The main goal was for our model to have a high performance on a small amount of imbalanced data and be explainable, and for that, we decided to use three machine learning models, namely logistic regression, random forest and neural networks. We have decided to use three different model types, all with different amounts of explainability, to discuss the trade-off between performance and explainability. We originally wanted to also use support vector machines, one-class support vector machines and relevance vector machines, but we found that training them took too long on our data. We used the AUPRC as our evaluation metric as we believe that it is a better indicator of model performance when the data is imbalanced than the more often used AUROC.
We found that the models are seemingly better able to predict clinical deterioration when a broader definition of clinical deterioration is used to train and test the models, and that the performance of the trained models also increases when it has to predict further into the future. We found that our models, especially the logistic regression models, were able to outperform the existing early warning scores, with the best model achieving an AUPRC of 0.18 when predicting 24h into the future. However, we also found that many of the models had a lot of false positives, although fewer than the early warning scores, which is likely caused either by noisy data or by a definition of clinical deterioration that is not adequate enough. The large amount of false positives means that it is unlikely that our trained models are usable in practice. However, we believe that even a small increase in performance over the currently used early warning system could reduce patient morbidity and mortality.

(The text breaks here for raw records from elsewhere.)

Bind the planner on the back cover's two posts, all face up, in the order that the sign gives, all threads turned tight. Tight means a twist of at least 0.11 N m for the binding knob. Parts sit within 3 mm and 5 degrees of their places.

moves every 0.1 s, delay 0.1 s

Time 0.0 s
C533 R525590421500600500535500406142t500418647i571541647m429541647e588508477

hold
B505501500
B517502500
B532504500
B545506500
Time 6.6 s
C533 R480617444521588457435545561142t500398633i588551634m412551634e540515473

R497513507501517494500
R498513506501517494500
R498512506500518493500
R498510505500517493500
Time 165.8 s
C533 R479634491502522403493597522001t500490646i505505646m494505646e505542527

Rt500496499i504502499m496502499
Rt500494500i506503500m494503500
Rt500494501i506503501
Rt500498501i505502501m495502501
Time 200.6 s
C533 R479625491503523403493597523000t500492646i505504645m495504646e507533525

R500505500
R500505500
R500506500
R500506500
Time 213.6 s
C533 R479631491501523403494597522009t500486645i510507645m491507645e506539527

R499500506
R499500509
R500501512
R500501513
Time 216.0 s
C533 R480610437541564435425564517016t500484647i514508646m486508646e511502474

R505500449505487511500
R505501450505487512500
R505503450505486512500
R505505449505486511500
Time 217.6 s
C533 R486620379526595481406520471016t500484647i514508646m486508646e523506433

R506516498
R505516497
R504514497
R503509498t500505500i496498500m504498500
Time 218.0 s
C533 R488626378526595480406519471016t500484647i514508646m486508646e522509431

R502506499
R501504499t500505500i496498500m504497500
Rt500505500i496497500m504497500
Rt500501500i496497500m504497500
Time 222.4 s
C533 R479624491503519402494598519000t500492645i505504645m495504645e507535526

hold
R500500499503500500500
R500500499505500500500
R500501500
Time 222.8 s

There are ample avenues for future research. First of all, we could gather more data so that the model can see more and more different patients during training. Furthermore, we should focus on getting an adequate definition of clinical deterioration as a model cannot learn to detect deterioration with a sub-optimal definition. We could increase the number of interesting features by for example incorporating lab tests or looking at the frequency domain rather than the time domain. Naturally, we could use different models, for example an LSTM which explicitly models the passing of time or improve the manner in which we determine the optimal parameter settings. We have provided to the current research by proposing a definition of clinical deterioration that is more subjective than other definitions but could help to predict symptoms that indicate high-risk events earlier in time than models that only look at well-defined end-points. We have also proposed to use another metric in all future research in the medical domain. This metric, the AUPRC, is more indicative of model performance when dealing with imbalanced data than the often used AUROC.